Il vise uniquement les matières civiles et commerciales (art. 2), à l’exclusion du droit des personnes, de la famille, des régimes matrimoniaux, des testaments et successions, des faillites et procédures assimilées, de la sécurité sociale, de l’arbitrage et des matières fiscale, administrative ou douanière. Il s’applique seulement pour les créances pécuniaires, incontestées et exécutoires dans l’État d’origine, contenues dans une décision de justice, une transaction judiciaire ou un acte authentique.

L’article 4 précise la notion d’acte authentique. L’authenticité doit porter sur la signature et le contenu de l’acte authentique. Il doit avoir été établi par une autorité publique ou toute autre autorité habilitée par l’État membre d’origine, ce qui est bien entendu le cas pour le notaire français.

La délivrance du titre exécutoire européen dans l’État membre d’origine supprime l’obligation d’exequatur. L’acte est reconnu et exécuté dans tous les autres États membres. Cette suppression du contrôle dans l’État d’exécution est remplacée par un contrôle dans l’État membre d’origine.

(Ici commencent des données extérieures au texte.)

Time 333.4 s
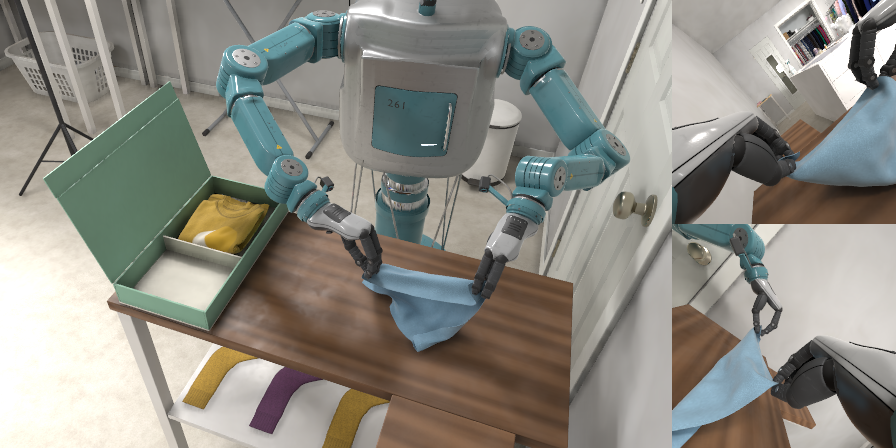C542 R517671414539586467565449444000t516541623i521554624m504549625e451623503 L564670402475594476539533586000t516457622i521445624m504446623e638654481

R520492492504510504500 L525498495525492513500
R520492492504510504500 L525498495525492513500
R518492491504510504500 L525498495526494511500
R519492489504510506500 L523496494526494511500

Le règlement a laissé le soin aux États membres de désigner l’autorité compétente pour délivrer le titre exécutoire européen. Le décret n° 2008-484 du 22 mai 2008 a confié cette mission au notaire. Il a modifié l’article 509 du Code de procédure civile qui prévoit que : « Par dérogation à l’article 509-1, les requêtes aux fins de certification des actes authentiques notariés en vue de leur exécution à l’étranger en application du règlement (CE) n° 805/2004 du Parlement européen et du Conseil du 21 avril 2004 portant création d’un titre exécutoire européen pour les créances incontestées sont présentées au notaire ou à la personne morale titulaire de l’office notarial conservant la minute de l’acte reçu ».

Le site « www.justice.europa.eu » donne accès à un outil nommé « Atlas judiciaire européen en matière civile », qui prodigue des informations pratiques et un accès aux formulaires nécessaires pour la délivrance du titre exécutoire européen. L’établissement de ce certificat à l’aide du formulaire prérempli est simple et rapide.

Les mises en œuvre de ce certificat dans le domaine notarial sont nombreuses. On peut par exemple citer la signature d’un bail commercial et le versement de loyers sur sa durée légale. Par anticipation – comme cela est d’ailleurs pratiqué avec la délivrance de la copie exécutoire –, le notaire précise dans l’acte authentique que les parties le requièrent de délivrer un titre exécutoire européen, et il en leur fait préciser le montant de la créance. Dans le cadre d’un bail commercial, il pourrait s’agir du montant cumulé des loyers sur neuf ans. Cette réquisition et sa délivrance peuvent également être envisagées lors de la signature d’une promesse unilatérale de vente, afin de garantir au promettant le versement par le bénéficiaire de l’indemnité d’occupation lorsque ce dernier n’est pas domicilié en France. Le titre exécutoire européen portera alors sur le montant de l’indemnité. Ce passeport européen de l’acte authentique est remis au créancier avec la copie exécutoire ; le créancier qui ira allant ensuite trouver l’agent en charge de l’exécution dans le pays concerné. En effet, les procédures d’exécution restent nationales.

Le titre exécutoire européen est un véritable sésame pour l’acte authentique sur tout le territoire de l’Union européenne. En donnant compétence au notaire lui-même pour délivrer ce titre, le législateur a accordé sa confiance au notariat français. Il a renforcé sa mission au niveau international. Le notaire français doit aujourd’hui adapter sa pratique et conforter le rôle qu’a souhaité donner le législateur à l’acte authentique.


616) E. Jacobi, Le certificat successoral européen et le rôle du notaire : JCP N 6 mai 2016, n° 18, 1137.
617) Notamment sous l’influence de Me Damacelli.
618) V. infra, n° a3440.
619) M. Revillard, Droit international privé et européen : pratique notariale, Defrénois, 9e éd. 2014, n° 968.
620) V. la description de l’ARERT infra, n° a1678.